Tokio-Spiele 2021
Ohne Ausländische Fans? Olympia-Macher ringen um Zuschauer

Ausländischen Olympia-Fans könnte die Reise zu den Sommerspielen in Tokio verwehrt bleiben. Dies soll Japans Regierung planen. Die Olympia-Macher betonen, alles für sichere Spiele zu tun.

Mittwoch, 03.03.2021, 13:32 Uhr aktualisiert: 03.03.2021, 13:34 Uhr
Digitaler Redebedarf wegen Corona: Olympia-Organisations-Chefin Seiko Hashimoto (vorne) und IOC-Präsident Thomas Bach. Foto: Du Xiaoyi

Tokio (dpa) - Für die Sicherheit der Sommerspiele in Tokio wollen die japanischen Gastgeber angeblich ausländische Zuschauer aussperren.

Dies strebe zumindest Japans Regierung mit Blick auf die anhaltend großen Bedenken in der Bevölkerung wegen der Verbreitung des Coronavirus an, schrieb die Zeitung «Mainichi» unter Berufung auf mehrere ungenannte Quellen. IOC-Präsident Thomas Bach betonte in einer Video-Schalte mit den Organisatoren, der Fokus müsse sich vor allem auf «sichere, geschützte und faire Wettbewerbe» richten. «Das ist der Kern der Olympischen Spiele», sagte der Chef des Internationalen Olympischen Komitees.

Organisationschefin Seiko Hashimoto kündigte eine Entscheidung über die Zulassung ausländischer Zuschauer bis Ende März an. Ziel sei es, dass sich die japanischen Bürger mit den Spielen sicher fühlen. Dem Medienbericht zufolge wird noch geprüft, ob zumindest japanische Fans bei den Sommerspielen in den Arenen dabei sein dürfen und inwiefern die Zuschauerzahl begrenzt werden soll. Die Frage einer Beschränkung der Stadion-Kapazität werde bis Ende April geklärt, sagte Hashimoto.

Die für 2020 geplanten Spiele in Tokio waren im Vorjahr wegen der Corona-Krise um ein Jahr verschoben worden.

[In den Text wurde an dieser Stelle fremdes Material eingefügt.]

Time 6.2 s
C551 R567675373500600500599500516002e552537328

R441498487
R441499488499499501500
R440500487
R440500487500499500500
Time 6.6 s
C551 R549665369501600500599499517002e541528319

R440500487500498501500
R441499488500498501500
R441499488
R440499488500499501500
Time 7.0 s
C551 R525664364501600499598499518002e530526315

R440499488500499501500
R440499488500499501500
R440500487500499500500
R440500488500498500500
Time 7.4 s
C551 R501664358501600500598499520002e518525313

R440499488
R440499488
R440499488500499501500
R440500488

In Japan sprach sich Umfragen zufolge zuletzt eine große Mehrheit für eine erneute Verlegung oder komplette Absage der Spiele aus. «Mainichi» zitierte eine Regierungsquelle mit den Worten: «Unter den aktuellen Umständen können wir keine Zuschauer aus dem Ausland akzeptieren.»

Noch im Dezember hatte das japanische Organisationskomitee bekräftigt, möglichst viele ausländische Besucher ins Land lassen zu wollen. Für sie solle eine generelle Maskenpflicht und das Gebot zur Nutzung einer Corona-Warn-App gelten. In den vergangenen Wochen verstärkten sich jedoch die Zweifel an diesen Plänen.

«Die Sicherheit steht an erster Stelle», sagte Tokios Gouverneurin Yoriko Koike am Mittwoch bei den Gesprächen der Olympia-Macher. IOC-Chef Bach betonte, die Maßnahmen gegen das Coronavirus seien der «Schlüssel für den Erfolg» der Tokio-Spiele.

Der 67-Jährige versicherte den japanischen Gastgebern, dass viele Sportler bereits mit einer Corona-Impfung zu den Sommerspielen in Tokio anreisen werden. Eine «beträchtliche Zahl» der 206 Nationalen Olympischen Komitees habe bereits Impfungen für seine Athletinnen und Athleten sichergestellt, sagte Bach. Eine weitere größere Menge von NOKs sei in guten Gesprächen mit den jeweiligen Regierungen, damit Olympia-Teilnehmer frühzeitig nach den Risikogruppen geimpft werden.

Japan selbst hatte deutlich später als andere Länder erst Mitte Februar mit den Impfungen gegen das Coronavirus begonnen. Die Regierung von Ministerpräsident Yoshihide Suga steht wegen ihres Krisenmanagements in der Corona-Pandemie schwer in der Kritik.